FIGS. 1A and 1B illustrate general principles of one implementation of a strain measurement. As shown in FIG. 1A, an object 110 may have a surface with an attached deterministic array 120 of discrete plasmon supporting structures that collectively have one or more plasmon resonance. FIG. 1A is intended to illustrate an example where array 120 has a single plasmon resonance with a frequency f_R0 when array 120 has no deformation. Input light 130 that is incident on array 120 can have any desired spectral content or polarization characteristics, but as one example, input light 130 may be unpolarized light and include electromagnetic radiation with a range of wavelengths, e.g., white light.
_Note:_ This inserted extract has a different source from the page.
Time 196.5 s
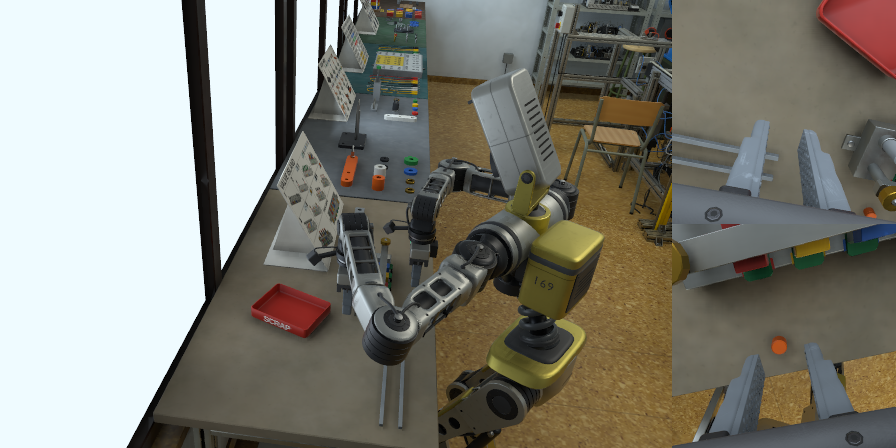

Input light 130 can interact with array 120 or object 110, so that output light 140, which may be reflected, scattered, diffracted, or otherwise radiated from object 110, may have a spectral content, an angular distribution, or polarization characteristics that differ from input light 130 in a manner that depends on the deformation of array 120. For example, if object 110 or a medium of array 120 is a strong absorber of the wavelengths in input light 130, array 120 may absorb or scatter most of input light 130. FIG. 1A shows an example in which most frequencies of input light 130 may be strongly absorbed, but a plasmon resonance of array 120 makes object 110 highly efficient at scattering light having frequency f_R0. Alternatively, a resonance of array 120 may primarily absorb light with frequency f_R0, and object 110 reflects the remainder of input light 130 so that output light 140 is similar to input light 130 but has a ‘spectral hole’ at resonance frequency f_R0. In both examples, input light 130, which in different implementations may have many different spectral distributions, can consistently produce output light 140 having spectral distribution with a prominent feature at frequency f_R0. This spectral feature depends on the pattern of array 120 and may give object 110 a color characteristic of frequency f_R0 if frequency f_R0 corresponds to a visible frequency of light.

FIG. 1B illustrates an effect that may result from strain on object 110. For example, strain may change the shape, e.g., stretch or compress one or more dimensions, of object 110, and the separations of the discrete plasmon supporting structures in array 120 may correspondingly change. Such changes are known to change the collective plasmon resonance frequencies, and FIG. 1B illustrates an example where stretching of object 110 and array 120 shifts the plasmon resonance from the unstressed frequency f_R0 to a frequency f_R1. As a result, even with the same input light 130 as used in the example of FIG. 1A, output light 142 when object 110 is under strain has a different spectral content, even a different color if frequency f_R0 or f_R1 is in the visible range. As shown in FIG. 1B, a feature in the spectral distribution of output light 140 may have a frequency shift Δf corresponding to the difference between plasmon resonance frequencies f_R0 and f_R1. Frequency shift Δf is related to a strain ΔX in object 110. As a result, strain ΔX in object 110 can be observed or measured by observing or measuring the spectral content of output light 140 and 142.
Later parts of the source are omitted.